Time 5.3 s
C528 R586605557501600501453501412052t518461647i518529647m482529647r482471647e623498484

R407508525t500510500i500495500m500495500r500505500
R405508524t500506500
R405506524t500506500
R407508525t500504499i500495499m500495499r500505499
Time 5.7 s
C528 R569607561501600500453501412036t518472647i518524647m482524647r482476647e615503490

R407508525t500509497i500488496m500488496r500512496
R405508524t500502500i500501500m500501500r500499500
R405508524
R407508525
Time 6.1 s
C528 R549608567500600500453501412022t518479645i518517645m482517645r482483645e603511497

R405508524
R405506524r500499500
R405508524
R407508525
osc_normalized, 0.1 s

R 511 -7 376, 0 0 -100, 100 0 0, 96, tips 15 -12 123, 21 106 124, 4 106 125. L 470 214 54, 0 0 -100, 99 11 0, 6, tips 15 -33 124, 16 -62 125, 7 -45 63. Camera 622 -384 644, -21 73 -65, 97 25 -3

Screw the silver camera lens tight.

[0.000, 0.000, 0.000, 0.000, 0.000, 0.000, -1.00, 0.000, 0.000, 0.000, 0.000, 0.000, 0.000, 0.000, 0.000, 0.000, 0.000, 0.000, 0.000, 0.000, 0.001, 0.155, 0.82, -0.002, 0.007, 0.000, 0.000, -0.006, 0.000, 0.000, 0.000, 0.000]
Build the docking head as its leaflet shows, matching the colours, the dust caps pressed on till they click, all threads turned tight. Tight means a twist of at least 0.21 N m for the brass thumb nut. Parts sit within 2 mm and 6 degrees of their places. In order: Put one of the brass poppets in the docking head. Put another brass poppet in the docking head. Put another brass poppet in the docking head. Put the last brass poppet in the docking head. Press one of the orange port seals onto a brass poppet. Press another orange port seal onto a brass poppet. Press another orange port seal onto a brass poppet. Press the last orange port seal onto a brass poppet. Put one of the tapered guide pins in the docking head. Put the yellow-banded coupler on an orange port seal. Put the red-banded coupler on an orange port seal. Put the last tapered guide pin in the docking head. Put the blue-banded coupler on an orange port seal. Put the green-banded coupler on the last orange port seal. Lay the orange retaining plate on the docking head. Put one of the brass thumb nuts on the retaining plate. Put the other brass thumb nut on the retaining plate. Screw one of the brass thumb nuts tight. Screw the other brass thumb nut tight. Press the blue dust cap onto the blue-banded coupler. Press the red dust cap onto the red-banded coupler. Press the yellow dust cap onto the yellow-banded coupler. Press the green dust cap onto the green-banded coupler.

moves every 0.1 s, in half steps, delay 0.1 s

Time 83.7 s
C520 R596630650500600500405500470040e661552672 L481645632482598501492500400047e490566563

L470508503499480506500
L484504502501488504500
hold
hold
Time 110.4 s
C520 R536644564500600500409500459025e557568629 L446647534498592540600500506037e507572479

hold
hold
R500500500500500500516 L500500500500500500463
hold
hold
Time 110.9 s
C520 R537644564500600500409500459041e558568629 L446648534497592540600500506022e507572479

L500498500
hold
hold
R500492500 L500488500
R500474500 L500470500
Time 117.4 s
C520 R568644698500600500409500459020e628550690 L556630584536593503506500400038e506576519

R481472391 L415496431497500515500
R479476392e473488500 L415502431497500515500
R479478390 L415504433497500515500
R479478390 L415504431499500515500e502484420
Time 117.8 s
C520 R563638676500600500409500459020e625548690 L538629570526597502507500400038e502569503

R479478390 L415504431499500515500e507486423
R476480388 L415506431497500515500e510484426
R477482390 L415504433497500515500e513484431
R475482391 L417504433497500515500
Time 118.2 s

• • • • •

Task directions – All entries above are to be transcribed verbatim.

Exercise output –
Time 5.3 s
C528 R586605557501600501453501412052t518461647i518529647m482529647r482471647e623498484

R407508525t500510500i500495500m500495500r500505500
R405508524t500506500
R405506524t500506500
R407508525t500504499i500495499m500495499r500505499
Time 5.7 s
C528 R569607561501600500453501412036t518472647i518524647m482524647r482476647e615503490

R407508525t500509497i500488496m500488496r500512496
R405508524t500502500i500501500m500501500r500499500
R405508524
R407508525
Time 6.1 s
C528 R549608567500600500453501412022t518479645i518517645m482517645r482483645e603511497

R405508524
R405506524r500499500
R405508524
R407508525
osc_normalized, 0.1 s

R 511 -7 376, 0 0 -100, 100 0 0, 96, tips 15 -12 123, 21 106 124, 4 106 125. L 470 214 54, 0 0 -100, 99 11 0, 6, tips 15 -33 124, 16 -62 125, 7 -45 63. Camera 622 -384 644, -21 73 -65, 97 25 -3

Screw the silver camera lens tight.

[0.000, 0.000, 0.000, 0.000, 0.000, 0.000, -1.00, 0.000, 0.000, 0.000, 0.000, 0.000, 0.000, 0.000, 0.000, 0.000, 0.000, 0.000, 0.000, 0.000, 0.001, 0.155, 0.82, -0.002, 0.007, 0.000, 0.000, -0.006, 0.000, 0.000, 0.000, 0.000]
Build the docking head as its leaflet shows, matching the colours, the dust caps pressed on till they click, all threads turned tight. Tight means a twist of at least 0.21 N m for the brass thumb nut. Parts sit within 2 mm and 6 degrees of their places. In order: Put one of the brass poppets in the docking head. Put another brass poppet in the docking head. Put another brass poppet in the docking head. Put the last brass poppet in the docking head. Press one of the orange port seals onto a brass poppet. Press another orange port seal onto a brass poppet. Press another orange port seal onto a brass poppet. Press the last orange port seal onto a brass poppet. Put one of the tapered guide pins in the docking head. Put the yellow-banded coupler on an orange port seal. Put the red-banded coupler on an orange port seal. Put the last tapered guide pin in the docking head. Put the blue-banded coupler on an orange port seal. Put the green-banded coupler on the last orange port seal. Lay the orange retaining plate on the docking head. Put one of the brass thumb nuts on the retaining plate. Put the other brass thumb nut on the retaining plate. Screw one of the brass thumb nuts tight. Screw the other brass thumb nut tight. Press the blue dust cap onto the blue-banded coupler. Press the red dust cap onto the red-banded coupler. Press the yellow dust cap onto the yellow-banded coupler. Press the green dust cap onto the green-banded coupler.

moves every 0.1 s, in half steps, delay 0.1 s

Time 83.7 s
C520 R596630650500600500405500470040e661552672 L481645632482598501492500400047e490566563

L470508503499480506500
L484504502501488504500
hold
hold
Time 110.4 s
C520 R536644564500600500409500459025e557568629 L446647534498592540600500506037e507572479

hold
hold
R500500500500500500516 L500500500500500500463
hold
hold
Time 110.9 s
C520 R537644564500600500409500459041e558568629 L446648534497592540600500506022e507572479

L500498500
hold
hold
R500492500 L500488500
R500474500 L500470500
Time 117.4 s
C520 R568644698500600500409500459020e628550690 L556630584536593503506500400038e506576519

R481472391 L415496431497500515500
R479476392e473488500 L415502431497500515500
R479478390 L415504433497500515500
R479478390 L415504431499500515500e502484420
Time 117.8 s
C520 R563638676500600500409500459020e625548690 L538629570526597502507500400038e502569503

R479478390 L415504431499500515500e507486423
R476480388 L415506431497500515500e510484426
R477482390 L415504433497500515500e513484431
R475482391 L417504433497500515500
Time 118.2 s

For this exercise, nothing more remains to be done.